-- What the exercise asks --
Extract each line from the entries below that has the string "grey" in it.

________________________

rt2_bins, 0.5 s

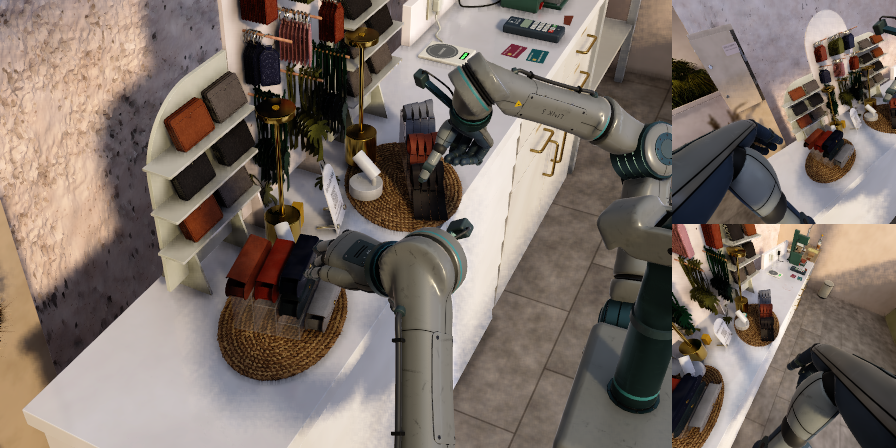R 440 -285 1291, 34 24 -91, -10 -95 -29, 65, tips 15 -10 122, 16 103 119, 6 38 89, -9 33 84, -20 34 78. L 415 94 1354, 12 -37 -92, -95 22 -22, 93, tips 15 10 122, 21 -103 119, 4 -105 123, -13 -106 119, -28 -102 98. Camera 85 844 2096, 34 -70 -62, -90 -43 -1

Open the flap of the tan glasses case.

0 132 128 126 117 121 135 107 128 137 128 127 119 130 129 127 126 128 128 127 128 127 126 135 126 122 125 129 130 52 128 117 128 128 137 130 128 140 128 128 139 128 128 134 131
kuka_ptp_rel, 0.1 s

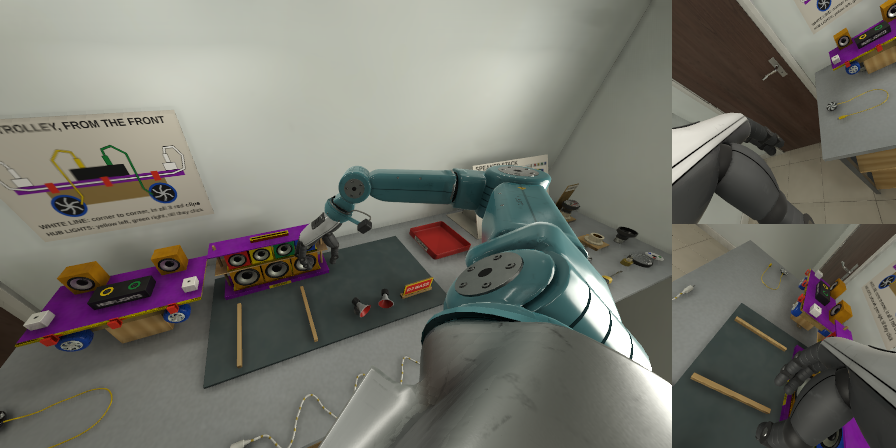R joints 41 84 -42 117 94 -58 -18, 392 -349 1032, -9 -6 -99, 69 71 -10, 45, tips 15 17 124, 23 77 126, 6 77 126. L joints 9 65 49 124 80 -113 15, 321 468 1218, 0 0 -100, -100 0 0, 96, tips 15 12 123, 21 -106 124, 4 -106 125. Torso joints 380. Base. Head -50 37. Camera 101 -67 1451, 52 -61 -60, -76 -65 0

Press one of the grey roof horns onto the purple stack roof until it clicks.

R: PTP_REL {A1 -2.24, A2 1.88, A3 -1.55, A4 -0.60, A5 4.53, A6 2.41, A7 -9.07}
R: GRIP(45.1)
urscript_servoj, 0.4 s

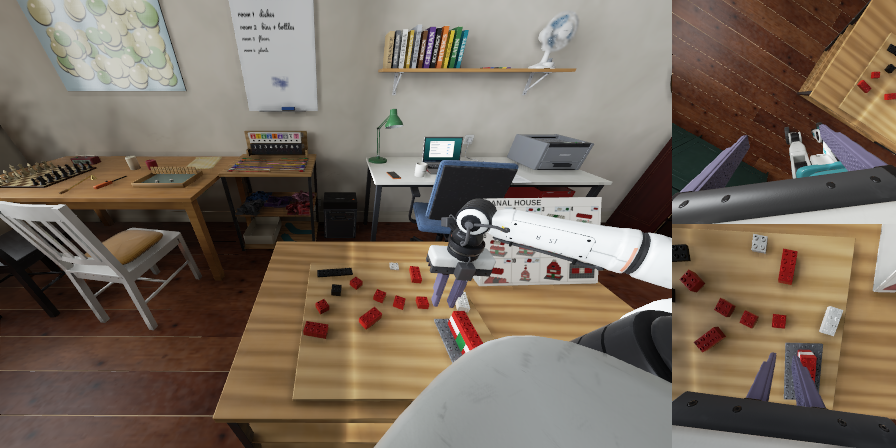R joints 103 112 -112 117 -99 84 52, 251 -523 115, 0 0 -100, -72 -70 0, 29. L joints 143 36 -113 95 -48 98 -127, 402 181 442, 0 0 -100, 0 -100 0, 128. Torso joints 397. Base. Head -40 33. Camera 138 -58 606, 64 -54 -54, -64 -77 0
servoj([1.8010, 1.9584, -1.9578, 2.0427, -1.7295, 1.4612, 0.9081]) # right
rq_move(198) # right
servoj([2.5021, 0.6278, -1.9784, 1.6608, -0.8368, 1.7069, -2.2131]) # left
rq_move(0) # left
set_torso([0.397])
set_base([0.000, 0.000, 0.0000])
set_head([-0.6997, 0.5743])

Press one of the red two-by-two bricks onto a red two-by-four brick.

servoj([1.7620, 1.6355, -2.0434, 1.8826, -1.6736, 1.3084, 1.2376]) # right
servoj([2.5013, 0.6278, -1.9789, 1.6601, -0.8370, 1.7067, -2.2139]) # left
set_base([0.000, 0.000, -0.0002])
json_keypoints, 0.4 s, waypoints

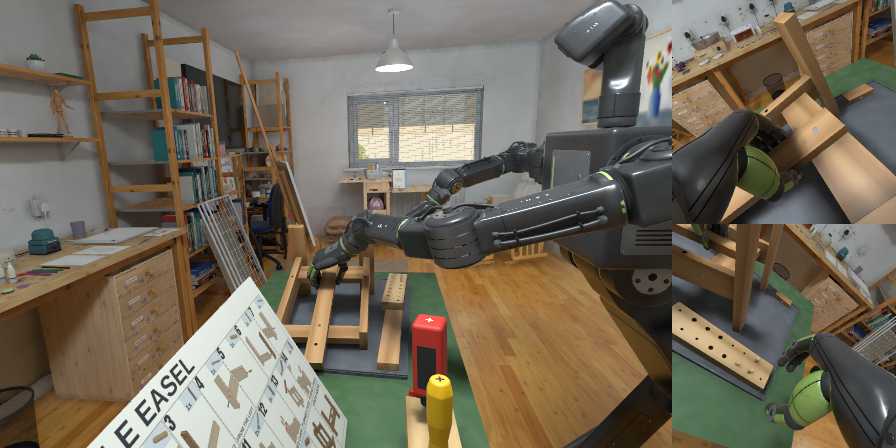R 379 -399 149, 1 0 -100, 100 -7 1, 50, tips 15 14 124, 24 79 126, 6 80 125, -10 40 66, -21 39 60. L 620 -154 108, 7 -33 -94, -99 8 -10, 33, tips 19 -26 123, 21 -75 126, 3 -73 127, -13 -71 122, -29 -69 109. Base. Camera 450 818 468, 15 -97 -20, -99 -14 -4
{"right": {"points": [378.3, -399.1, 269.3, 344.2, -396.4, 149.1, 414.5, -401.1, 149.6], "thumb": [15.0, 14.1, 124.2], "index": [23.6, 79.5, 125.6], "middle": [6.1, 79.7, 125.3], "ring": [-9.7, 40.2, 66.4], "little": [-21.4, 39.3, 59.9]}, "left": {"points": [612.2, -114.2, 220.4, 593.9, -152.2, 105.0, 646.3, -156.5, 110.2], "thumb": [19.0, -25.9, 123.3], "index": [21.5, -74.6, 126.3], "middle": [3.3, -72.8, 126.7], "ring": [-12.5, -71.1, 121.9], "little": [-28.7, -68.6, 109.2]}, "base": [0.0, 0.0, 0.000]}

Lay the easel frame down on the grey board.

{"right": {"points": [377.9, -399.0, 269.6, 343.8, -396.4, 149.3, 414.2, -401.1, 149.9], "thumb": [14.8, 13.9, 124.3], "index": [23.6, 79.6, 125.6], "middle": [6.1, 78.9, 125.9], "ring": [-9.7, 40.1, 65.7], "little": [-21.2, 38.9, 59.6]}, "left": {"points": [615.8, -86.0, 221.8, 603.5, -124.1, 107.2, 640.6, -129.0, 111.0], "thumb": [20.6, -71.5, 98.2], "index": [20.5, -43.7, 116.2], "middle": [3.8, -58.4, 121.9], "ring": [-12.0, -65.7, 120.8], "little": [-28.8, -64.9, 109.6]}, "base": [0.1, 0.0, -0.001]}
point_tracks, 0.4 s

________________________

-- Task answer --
Press one of the grey roof horns onto the purple stack roof until it clicks.
Lay the easel frame down on the grey board.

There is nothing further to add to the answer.